We test a lot of home pages and website redesigns and one of the stated goals is usually to increase findability.
By findability, most development teams mean they want users to find things easily and quickly on a website.
But how exactly do you measure findability? There isn’t a findability yardstick and, while you could just ask users to rate the “findability” of a website, there are better ways.
In order to improve findability, you first need to know how findable items on a website are. To do so we use the same core usability metrics to assess how well users can find items.
Step 1: Define What Users are Trying to Find
Identify a good cross-section of products or pieces of information that users would likely look for on the website. While there are often thousands of products, pages and content on most websites, the idea is not to be comprehensive but representative. I’d recommend no more than 30 items. Here are some ideas on how to identify those items.
- Survey Users: Ask users to pick the top five products or things they have looked for on a website.
- Look at search logs: See what users are searching for on the website’s internal search function.
- Look at the Google Analytics key words and traffic logs to see which pages are most visited and what external search words users are using
Step 2: Measure Baseline Findability
Part of the reason I recommend less than 30 items is that you can only ask users to look for so much during a study. Even with just one minute per item you’re already at 30 minutes.

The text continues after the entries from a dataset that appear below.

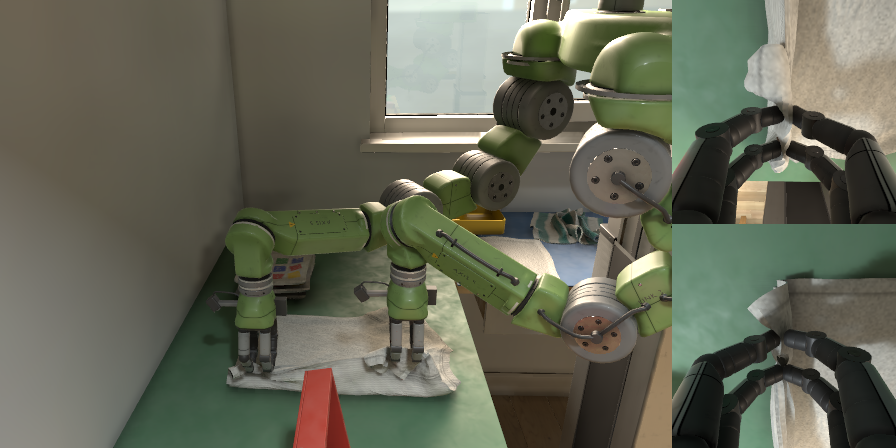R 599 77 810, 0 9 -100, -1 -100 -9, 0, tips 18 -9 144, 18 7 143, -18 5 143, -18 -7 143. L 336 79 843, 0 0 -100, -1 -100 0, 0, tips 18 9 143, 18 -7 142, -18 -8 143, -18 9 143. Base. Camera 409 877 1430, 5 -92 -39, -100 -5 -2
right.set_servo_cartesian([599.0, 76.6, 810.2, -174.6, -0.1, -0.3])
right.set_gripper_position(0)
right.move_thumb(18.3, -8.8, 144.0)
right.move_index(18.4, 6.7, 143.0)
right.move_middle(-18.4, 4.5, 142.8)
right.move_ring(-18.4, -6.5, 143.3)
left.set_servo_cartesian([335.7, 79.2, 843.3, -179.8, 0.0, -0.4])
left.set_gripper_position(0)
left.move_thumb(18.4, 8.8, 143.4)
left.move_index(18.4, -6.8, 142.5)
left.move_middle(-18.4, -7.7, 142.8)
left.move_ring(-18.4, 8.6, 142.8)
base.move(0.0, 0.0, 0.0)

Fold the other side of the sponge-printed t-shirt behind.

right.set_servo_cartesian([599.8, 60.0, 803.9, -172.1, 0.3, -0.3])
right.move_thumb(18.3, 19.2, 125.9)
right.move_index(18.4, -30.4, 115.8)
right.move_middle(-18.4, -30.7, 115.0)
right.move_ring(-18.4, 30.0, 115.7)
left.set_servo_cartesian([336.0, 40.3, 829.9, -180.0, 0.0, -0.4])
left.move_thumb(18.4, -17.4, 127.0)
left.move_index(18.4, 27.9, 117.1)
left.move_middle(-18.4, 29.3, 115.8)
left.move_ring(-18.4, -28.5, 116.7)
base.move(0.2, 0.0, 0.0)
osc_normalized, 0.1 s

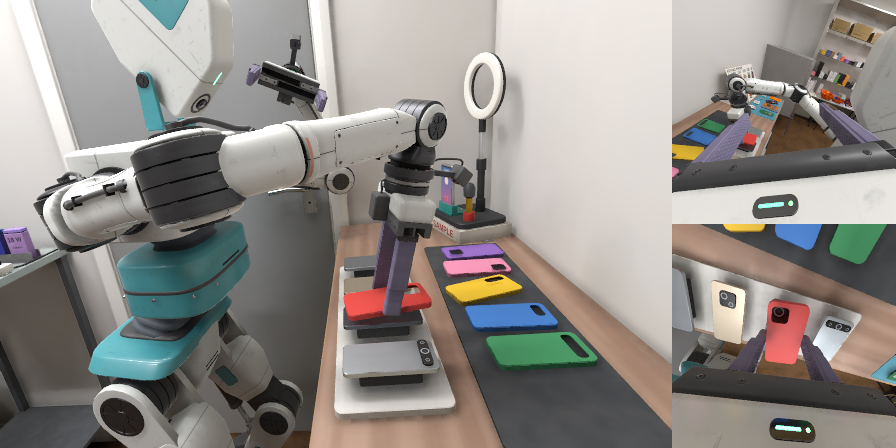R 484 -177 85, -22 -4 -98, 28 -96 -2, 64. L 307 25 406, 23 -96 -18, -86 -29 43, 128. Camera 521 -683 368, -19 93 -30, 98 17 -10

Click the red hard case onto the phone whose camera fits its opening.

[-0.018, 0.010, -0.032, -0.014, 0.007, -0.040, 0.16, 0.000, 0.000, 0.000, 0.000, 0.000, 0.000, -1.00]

Time to Find: If you ask users to locate an item, they assume the item can be found. Otherwise, why would you ask them? This is one of the inherent biases in usability testing. If users eventually find the item but it takes them a long time, then you have a findability issue. To also gain perspective of how consistent the experience was, look at the variability of found item times. Divide the standard deviation by the mean. High values indicate high variability (this metric is called the coefficient of variation).

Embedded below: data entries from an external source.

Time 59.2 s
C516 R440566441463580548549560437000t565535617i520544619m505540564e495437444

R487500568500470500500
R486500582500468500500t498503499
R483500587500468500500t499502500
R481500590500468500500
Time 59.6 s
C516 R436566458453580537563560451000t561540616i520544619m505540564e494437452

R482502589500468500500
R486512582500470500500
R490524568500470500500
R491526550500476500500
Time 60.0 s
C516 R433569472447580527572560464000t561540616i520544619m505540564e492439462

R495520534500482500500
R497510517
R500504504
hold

Difficulty: We use the 7-point Single Ease Question (SEQ) to gauge how hard it is for users to locate items. Because we have hundreds of other tasks to compare the scores to, we can convert mean difficulty ratings into percentile ranks. So, for example, an average score (about a 4.8) becomes 50%. In addition, by associating average found times with difficulty ratings, you can identify items that while able to be found are taking too long to find.
Verbatims: We ask users to pick which items they had the hardest time finding. If they rated an item as relatively hard on the SEQ, we also ask them what they had problems with. These become excellent cues for improvement and help provide the “why” behind the numbers.
Step 3: Improve Findability
There are inevitably some hard-to-find “dogs” in the results that stand out. What items were users struggling with? Look at low findability percentages, high times, high variability, items rated low on ease, and of course examine the verbatim responses to see why users say items are difficult.
It can help to run an open-card sort on items if there are major problems with the navigation. It’s also a no-brainer to add cross-referencing on product category pages. That is, if half the users look for cuff links in Men’s Accessories and half in Men’s Formal Wear, add links in both categories. We are free from the physical constraints of library bookshelves and can place “virtual” products and information in multiple areas.
Sometimes, the issue can be as simple as users didn’t know what they were looking for. For example, on retail sites we know gift cards are popular purchases. In a tree test we conducted on Target.com, the most difficult item to find was the “Iconic Puppy Gift Card $5-$1000.” We pulled this name right from the Target website in the gift card section. However, users were confused if the item was for a $5 puppy or a generic gift card. That’s less of a problem with the website than what we were asking users to do. In reality they probably look for gift cards then select the picture of Target’s dog.
Step 4: Measure After
Here’s where having the baseline data pays off. The reason you know if you made improvements or made things worse is by comparing the findability of the same items over time. Use all the metrics from Step 1 to compare before and after, statistically.
For example, we conducted a tree test on an Internet retailer using just the navigation structure, no design elements. One item of children’s furniture had a very low findability score of 29% in our baseline test. We found that users were split across multiple categories. After adding links to departments where the item could be found, the percentage of users finding the item increased from 29% to 74%.
The graph below shows the 90% confidence intervals for the percent of users who found the item before and after the change. The difference was both statistically significant (p <.01) and practically significant (the findability rate more than doubled!).
Figure 1: Percent of users that successfully located an item of children’s furniture before (29%) and after (74%) improving cross-navigation links.
The next graph shows the perceived difficulty of finding the children’s furniture using the SEQ. Higher scores indicate an easier experience finding the item, compared to hundreds of other tasks. Before the findability fixes, the item scored easier than 37% of all tasks. After the change, the perceived ease score was easier than 59% of all tasks in our database (a 60% improvement).
Figure 2: Percentile rank of perceived difficulty as rated using the Single Ease Question for finding an item of children’s furniture before (37%) and after (59%) improving cross-navigation links.
This means that the difficulty of finding the item went from harder than average to easier than average after making the changes.
As with measuring the user experience in general, measuring findability in particular involves multiple metrics and multiple methods to show a quantifiable better navigation.